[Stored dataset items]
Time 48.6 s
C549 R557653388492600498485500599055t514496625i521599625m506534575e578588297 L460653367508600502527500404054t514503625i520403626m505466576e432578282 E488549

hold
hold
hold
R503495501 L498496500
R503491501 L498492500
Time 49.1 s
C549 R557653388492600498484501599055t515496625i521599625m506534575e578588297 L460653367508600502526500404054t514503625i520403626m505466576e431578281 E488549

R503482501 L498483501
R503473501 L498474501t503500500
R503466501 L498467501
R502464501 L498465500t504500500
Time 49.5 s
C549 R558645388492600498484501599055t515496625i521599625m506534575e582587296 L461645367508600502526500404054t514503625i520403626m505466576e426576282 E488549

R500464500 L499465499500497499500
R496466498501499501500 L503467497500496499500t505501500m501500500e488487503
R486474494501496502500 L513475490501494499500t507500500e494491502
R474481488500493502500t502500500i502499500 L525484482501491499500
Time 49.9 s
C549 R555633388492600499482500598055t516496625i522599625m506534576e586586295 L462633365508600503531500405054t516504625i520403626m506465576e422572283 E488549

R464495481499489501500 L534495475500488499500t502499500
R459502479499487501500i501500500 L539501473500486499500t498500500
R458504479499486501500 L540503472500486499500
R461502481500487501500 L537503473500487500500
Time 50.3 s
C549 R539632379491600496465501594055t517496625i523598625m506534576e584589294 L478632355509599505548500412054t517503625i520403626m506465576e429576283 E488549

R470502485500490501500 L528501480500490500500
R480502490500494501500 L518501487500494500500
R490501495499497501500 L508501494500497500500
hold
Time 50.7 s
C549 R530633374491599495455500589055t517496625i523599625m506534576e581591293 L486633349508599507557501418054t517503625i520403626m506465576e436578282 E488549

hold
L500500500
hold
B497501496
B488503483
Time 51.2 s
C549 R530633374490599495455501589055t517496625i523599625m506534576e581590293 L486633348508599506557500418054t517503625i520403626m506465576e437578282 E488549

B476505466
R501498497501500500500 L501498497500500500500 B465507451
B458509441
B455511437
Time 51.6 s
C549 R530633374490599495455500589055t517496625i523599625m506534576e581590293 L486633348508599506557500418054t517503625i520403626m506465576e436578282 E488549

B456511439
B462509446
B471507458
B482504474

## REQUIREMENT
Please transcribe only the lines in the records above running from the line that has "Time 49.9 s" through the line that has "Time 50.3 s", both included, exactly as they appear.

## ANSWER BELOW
Time 49.9 s
C549 R555633388492600499482500598055t516496625i522599625m506534576e586586295 L462633365508600503531500405054t516504625i520403626m506465576e422572283 E488549

R464495481499489501500 L534495475500488499500t502499500
R459502479499487501500i501500500 L539501473500486499500t498500500
R458504479499486501500 L540503472500486499500
R461502481500487501500 L537503473500487500500
Time 50.3 s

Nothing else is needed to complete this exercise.